Unlocking Document Intelligence with Open-Source AI
2026-05-05 , Ballroom

Unlocking the full potential of AI starts with your data, but real-world documents come in countless formats and levels of complexity. This session introduces Docling, an open-source Python library designed to convert complex documents into AI-ready formats. Learn how Docling simplifies document processing, enabling you to efficiently harness all your data for downstream AI and analytics applications.


Most organizational knowledge is still locked inside complex documents, making it difficult to extract and use the information effectively. Traditional tools often fail when working with real-world document formats, particularly PDFs.

In this talk, I'll be introducing Docling, an open-source project that takes a different approach, using deep learning models to parse documents the way humans read them. It preserves hierarchy, extracts structured data through a consistent API, and supports over ten common file formats out of the box. We will walk through Docling's architecture and its unique DoclingDocument data structure, demonstrate how Docling's features help build document processing pipelines that can be leveraged for various applications. Lastly, I'll share how teams have leveraged Docling to ingest previously inaccessible data while reducing document processing costs.

And of course most importantly, all of Docling is open-source and under an MIT license, which allows for fully local execution with low latency to reduce data privacy exposure.

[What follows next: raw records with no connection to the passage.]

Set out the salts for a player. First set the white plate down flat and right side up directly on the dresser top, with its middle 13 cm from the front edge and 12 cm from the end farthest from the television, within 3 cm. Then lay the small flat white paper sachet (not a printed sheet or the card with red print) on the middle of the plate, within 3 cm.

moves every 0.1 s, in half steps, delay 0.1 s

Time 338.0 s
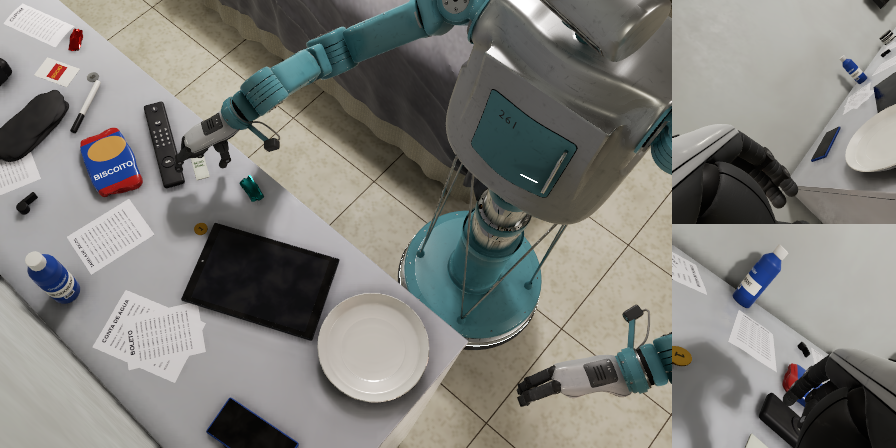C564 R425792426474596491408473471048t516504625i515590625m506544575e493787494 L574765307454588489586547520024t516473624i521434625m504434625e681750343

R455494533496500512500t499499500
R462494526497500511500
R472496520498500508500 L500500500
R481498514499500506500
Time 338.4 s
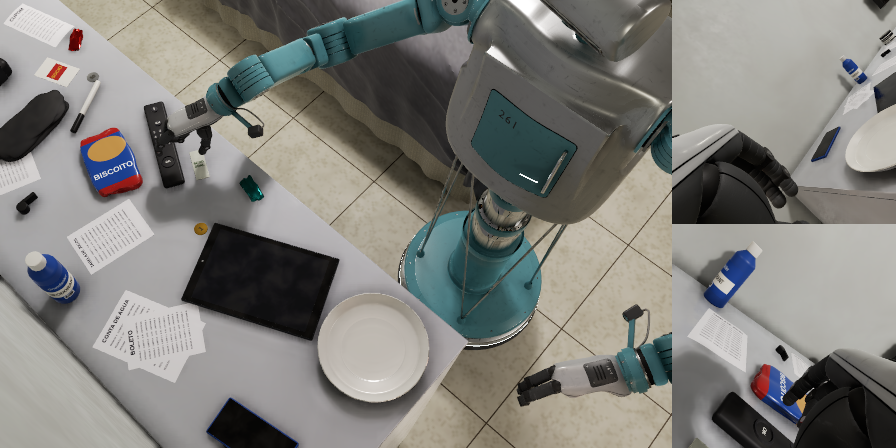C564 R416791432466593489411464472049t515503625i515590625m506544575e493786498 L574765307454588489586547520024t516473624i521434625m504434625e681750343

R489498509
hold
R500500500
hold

Ming Zhao is an open source developer and Developer Advocate at IBM Research, where he helps IBM leverage open technologies while building impactful tools and growing vibrant open-source communities. He’s passionate about making open tech accessible to all and ensuring developers have the tools they need to succeed in the rapidly developing AI space. Ming now leads community efforts around Docling, IBM’s fastest-growing open source project, recently welcomed into the LF AI & Data Foundation.

Abby Tse is a Software Engineer in IBM CIO driving the development of internal AI applications. Her work focuses on using generative AI to streamline business operations and boost employee productivity.